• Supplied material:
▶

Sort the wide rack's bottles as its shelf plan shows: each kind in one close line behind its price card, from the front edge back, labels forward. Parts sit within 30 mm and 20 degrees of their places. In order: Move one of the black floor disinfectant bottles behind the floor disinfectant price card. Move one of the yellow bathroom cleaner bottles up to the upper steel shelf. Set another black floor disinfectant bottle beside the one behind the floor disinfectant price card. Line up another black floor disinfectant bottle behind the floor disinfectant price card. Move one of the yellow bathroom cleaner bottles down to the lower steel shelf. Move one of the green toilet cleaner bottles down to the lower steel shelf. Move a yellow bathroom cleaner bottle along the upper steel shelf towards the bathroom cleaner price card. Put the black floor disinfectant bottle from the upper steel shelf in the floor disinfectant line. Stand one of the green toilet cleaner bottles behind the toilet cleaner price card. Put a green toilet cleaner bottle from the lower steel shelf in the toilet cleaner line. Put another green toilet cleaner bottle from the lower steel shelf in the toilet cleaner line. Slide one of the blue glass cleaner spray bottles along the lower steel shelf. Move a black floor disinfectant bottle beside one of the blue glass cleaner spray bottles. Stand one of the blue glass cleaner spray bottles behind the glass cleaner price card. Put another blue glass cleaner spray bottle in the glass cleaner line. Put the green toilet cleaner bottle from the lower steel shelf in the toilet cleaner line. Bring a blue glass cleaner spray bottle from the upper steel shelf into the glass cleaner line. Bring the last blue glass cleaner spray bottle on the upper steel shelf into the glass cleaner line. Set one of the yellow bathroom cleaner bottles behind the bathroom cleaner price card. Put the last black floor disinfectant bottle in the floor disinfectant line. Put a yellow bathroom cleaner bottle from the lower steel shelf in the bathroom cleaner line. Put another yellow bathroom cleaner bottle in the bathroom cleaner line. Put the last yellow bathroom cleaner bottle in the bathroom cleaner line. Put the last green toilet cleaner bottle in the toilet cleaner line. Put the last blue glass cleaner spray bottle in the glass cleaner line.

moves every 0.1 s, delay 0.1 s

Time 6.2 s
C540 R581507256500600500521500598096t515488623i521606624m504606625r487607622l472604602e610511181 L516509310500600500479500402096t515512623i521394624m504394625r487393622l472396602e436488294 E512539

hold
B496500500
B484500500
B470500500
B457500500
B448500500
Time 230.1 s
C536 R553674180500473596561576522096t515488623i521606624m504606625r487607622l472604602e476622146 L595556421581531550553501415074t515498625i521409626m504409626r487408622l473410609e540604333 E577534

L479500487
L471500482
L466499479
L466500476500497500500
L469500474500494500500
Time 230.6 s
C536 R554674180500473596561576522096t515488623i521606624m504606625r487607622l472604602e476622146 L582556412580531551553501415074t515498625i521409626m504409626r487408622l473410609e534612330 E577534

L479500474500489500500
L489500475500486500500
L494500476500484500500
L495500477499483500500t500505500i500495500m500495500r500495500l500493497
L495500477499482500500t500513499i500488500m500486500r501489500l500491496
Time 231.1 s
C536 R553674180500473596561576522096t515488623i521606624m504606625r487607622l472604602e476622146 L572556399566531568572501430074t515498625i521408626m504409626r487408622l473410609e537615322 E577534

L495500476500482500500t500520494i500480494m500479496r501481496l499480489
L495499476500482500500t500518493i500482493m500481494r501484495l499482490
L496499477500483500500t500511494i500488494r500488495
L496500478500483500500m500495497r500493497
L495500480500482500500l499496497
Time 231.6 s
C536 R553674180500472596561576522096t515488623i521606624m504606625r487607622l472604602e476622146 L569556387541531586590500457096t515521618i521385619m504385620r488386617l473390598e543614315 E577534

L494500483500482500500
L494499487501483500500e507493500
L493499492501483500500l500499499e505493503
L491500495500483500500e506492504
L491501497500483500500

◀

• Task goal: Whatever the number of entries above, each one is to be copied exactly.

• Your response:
Sort the wide rack's bottles as its shelf plan shows: each kind in one close line behind its price card, from the front edge back, labels forward. Parts sit within 30 mm and 20 degrees of their places. In order: Move one of the black floor disinfectant bottles behind the floor disinfectant price card. Move one of the yellow bathroom cleaner bottles up to the upper steel shelf. Set another black floor disinfectant bottle beside the one behind the floor disinfectant price card. Line up another black floor disinfectant bottle behind the floor disinfectant price card. Move one of the yellow bathroom cleaner bottles down to the lower steel shelf. Move one of the green toilet cleaner bottles down to the lower steel shelf. Move a yellow bathroom cleaner bottle along the upper steel shelf towards the bathroom cleaner price card. Put the black floor disinfectant bottle from the upper steel shelf in the floor disinfectant line. Stand one of the green toilet cleaner bottles behind the toilet cleaner price card. Put a green toilet cleaner bottle from the lower steel shelf in the toilet cleaner line. Put another green toilet cleaner bottle from the lower steel shelf in the toilet cleaner line. Slide one of the blue glass cleaner spray bottles along the lower steel shelf. Move a black floor disinfectant bottle beside one of the blue glass cleaner spray bottles. Stand one of the blue glass cleaner spray bottles behind the glass cleaner price card. Put another blue glass cleaner spray bottle in the glass cleaner line. Put the green toilet cleaner bottle from the lower steel shelf in the toilet cleaner line. Bring a blue glass cleaner spray bottle from the upper steel shelf into the glass cleaner line. Bring the last blue glass cleaner spray bottle on the upper steel shelf into the glass cleaner line. Set one of the yellow bathroom cleaner bottles behind the bathroom cleaner price card. Put the last black floor disinfectant bottle in the floor disinfectant line. Put a yellow bathroom cleaner bottle from the lower steel shelf in the bathroom cleaner line. Put another yellow bathroom cleaner bottle in the bathroom cleaner line. Put the last yellow bathroom cleaner bottle in the bathroom cleaner line. Put the last green toilet cleaner bottle in the toilet cleaner line. Put the last blue glass cleaner spray bottle in the glass cleaner line.

moves every 0.1 s, delay 0.1 s

Time 6.2 s
C540 R581507256500600500521500598096t515488623i521606624m504606625r487607622l472604602e610511181 L516509310500600500479500402096t515512623i521394624m504394625r487393622l472396602e436488294 E512539

hold
B496500500
B484500500
B470500500
B457500500
B448500500
Time 230.1 s
C536 R553674180500473596561576522096t515488623i521606624m504606625r487607622l472604602e476622146 L595556421581531550553501415074t515498625i521409626m504409626r487408622l473410609e540604333 E577534

L479500487
L471500482
L466499479
L466500476500497500500
L469500474500494500500
Time 230.6 s
C536 R554674180500473596561576522096t515488623i521606624m504606625r487607622l472604602e476622146 L582556412580531551553501415074t515498625i521409626m504409626r487408622l473410609e534612330 E577534

L479500474500489500500
L489500475500486500500
L494500476500484500500
L495500477499483500500t500505500i500495500m500495500r500495500l500493497
L495500477499482500500t500513499i500488500m500486500r501489500l500491496
Time 231.1 s
C536 R553674180500473596561576522096t515488623i521606624m504606625r487607622l472604602e476622146 L572556399566531568572501430074t515498625i521408626m504409626r487408622l473410609e537615322 E577534

L495500476500482500500t500520494i500480494m500479496r501481496l499480489
L495499476500482500500t500518493i500482493m500481494r501484495l499482490
L496499477500483500500t500511494i500488494r500488495
L496500478500483500500m500495497r500493497
L495500480500482500500l499496497
Time 231.6 s
C536 R553674180500472596561576522096t515488623i521606624m504606625r487607622l472604602e476622146 L569556387541531586590500457096t515521618i521385619m504385620r488386617l473390598e543614315 E577534

L494500483500482500500
L494499487501483500500e507493500
L493499492501483500500l500499499e505493503
L491500495500483500500e506492504
L491501497500483500500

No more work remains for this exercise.